David Reid dreid at dreid.org
Wed Oct 19 17:07:58 MDT 2005


On Oct 19, 2005, at 2:48 PM, David Remahl wrote:
> The attacker makes the victim go to this URL:
>     http://goody.com/vhost/http/evil.net/pageWithAttackJS.html
> which gets rewritten (by the reverse proxy) to:
>     http://internalserver:1234/vhost/http/goody.com/vhost/http/ 
> evil.net/pageWithAttackJS.html
>
> The web server looks up the vhost child of the root resource which  
> consumes the next two components. It sets the host to goody.com, as  
> it should be and passes control back to the root resource.
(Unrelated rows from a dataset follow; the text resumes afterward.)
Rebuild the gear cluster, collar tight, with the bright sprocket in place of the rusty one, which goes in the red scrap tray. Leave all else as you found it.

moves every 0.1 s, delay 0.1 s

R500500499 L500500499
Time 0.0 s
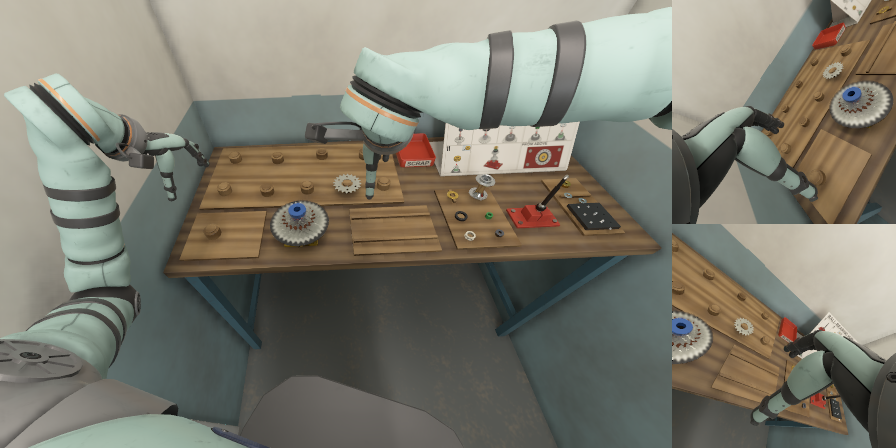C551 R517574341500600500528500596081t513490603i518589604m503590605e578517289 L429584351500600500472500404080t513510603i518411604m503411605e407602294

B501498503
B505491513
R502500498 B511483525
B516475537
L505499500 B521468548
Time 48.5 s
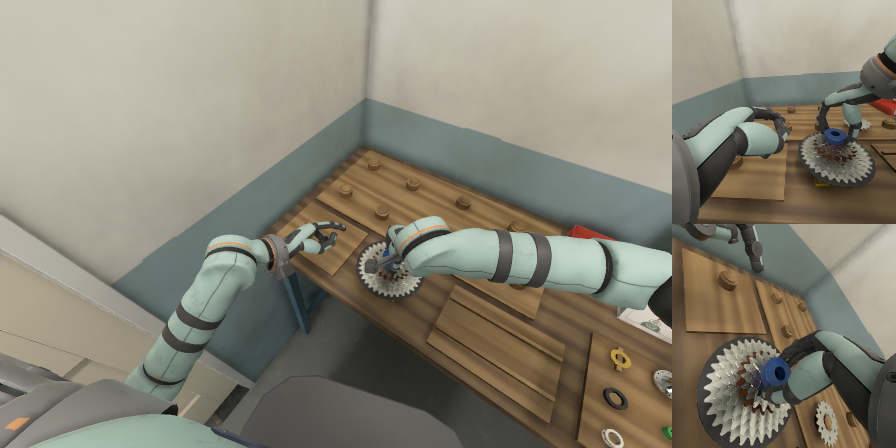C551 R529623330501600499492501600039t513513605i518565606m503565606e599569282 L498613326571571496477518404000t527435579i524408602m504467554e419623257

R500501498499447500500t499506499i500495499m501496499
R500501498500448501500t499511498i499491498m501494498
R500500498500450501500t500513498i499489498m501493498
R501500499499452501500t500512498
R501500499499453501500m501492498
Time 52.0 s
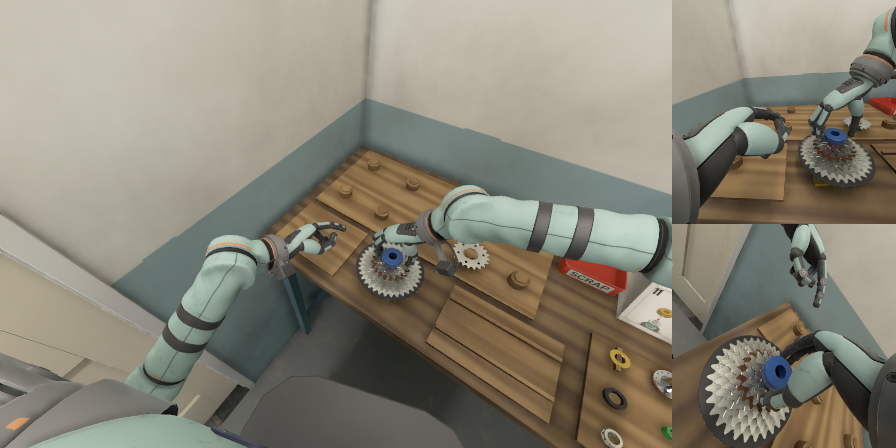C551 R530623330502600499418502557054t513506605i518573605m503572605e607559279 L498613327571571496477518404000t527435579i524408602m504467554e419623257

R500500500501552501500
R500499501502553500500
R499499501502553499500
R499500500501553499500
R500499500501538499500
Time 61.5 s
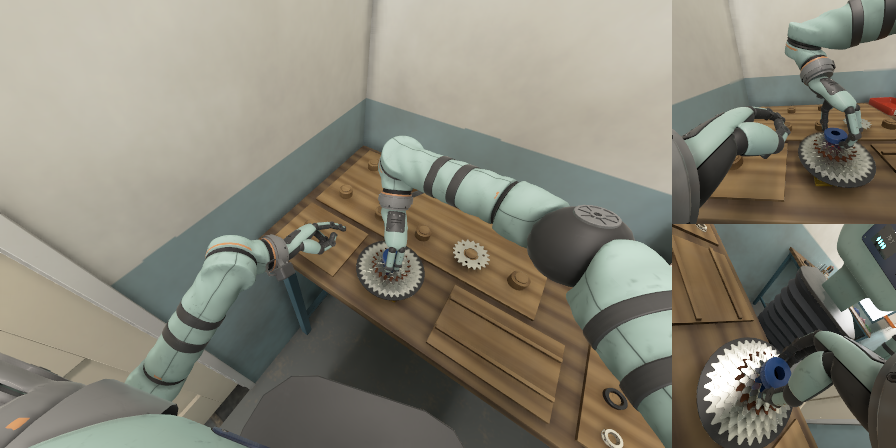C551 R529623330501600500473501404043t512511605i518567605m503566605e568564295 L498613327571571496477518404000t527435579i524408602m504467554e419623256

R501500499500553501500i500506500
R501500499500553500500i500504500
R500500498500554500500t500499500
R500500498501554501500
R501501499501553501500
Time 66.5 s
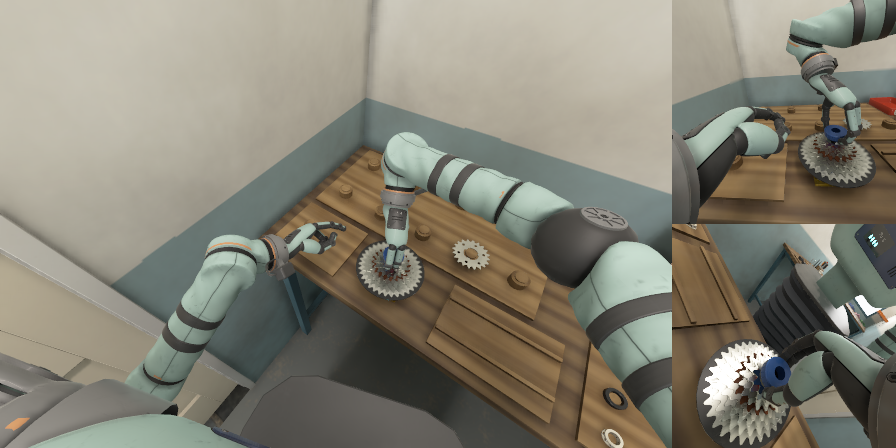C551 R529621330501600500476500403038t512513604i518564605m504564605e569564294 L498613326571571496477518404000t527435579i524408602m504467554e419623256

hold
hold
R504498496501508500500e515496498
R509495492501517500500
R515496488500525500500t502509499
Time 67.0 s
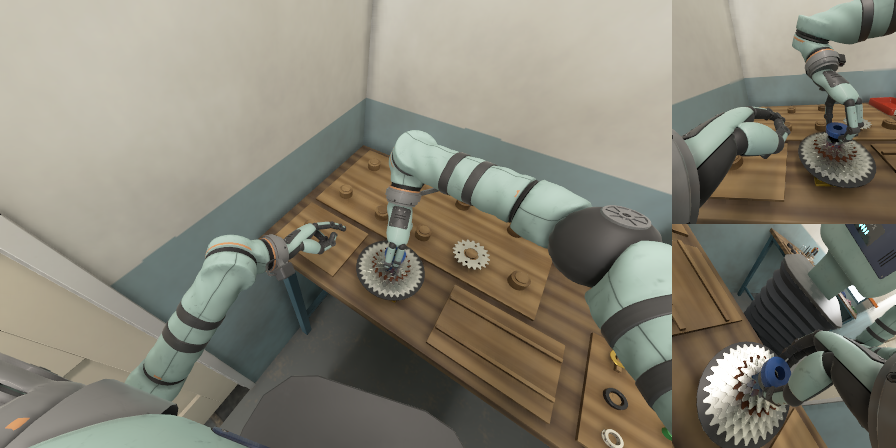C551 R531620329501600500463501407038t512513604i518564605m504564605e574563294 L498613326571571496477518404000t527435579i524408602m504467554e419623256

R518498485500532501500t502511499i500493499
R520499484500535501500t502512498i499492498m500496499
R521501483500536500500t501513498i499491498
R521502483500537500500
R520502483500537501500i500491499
The  
> remaining URI at this point is:
>     http://goody.com/vhost/http/evil.net/pageWithAttackJS.html
>
> This once more invokes the vhost functionality, the following  
> results and is accessed:
>     http://evil.net/pageWithAttackJS.html

Your example is a little confusing.  VHostMonsterResource does expose  
applications using nevow.url to link hijacking.  So for your example  
to work /pageWithAttackJS.html would have to be on the target server,  
and generated links on that page would get rewritten as http:// 
evil.net/.  Potentially these generated links could include a  
<script> tag.

So now that everyone is on the same page, i've attached a proof of  
concept tac that better demonstrates the problem.  If you start the  
tac and go to it with http://localhost:8080/vhost/http/foo.bar/vhost/ 
http/google.com/ you should see the google logo loaded. if you do not  
include the final vhost call nothing should load.

So the problem is two fold, VHostMonsterResource is to trusting of  
the Host: header.  The solution to that is to use something like  
web2.vhost.VHostURIRewrite which sets the host:port for the request  
mangling at configuration time.   This might not be ideal in all  
enviroments if you have multiple hosts forwarding to the same  
application.

Another problem is that URL generation is to trusting of the context.  
Being able to easily generate links relative-to-root (rendering  
without the scheme and netloc portions) would also prevent this type  
of link hijacking.  (Though it would be potentially vulnerable to  
attacks from a sister application.)  But relative-to-root URL  
generation (as sane default) would negate the need for  
vhost.VHostMonsterResource in most cases.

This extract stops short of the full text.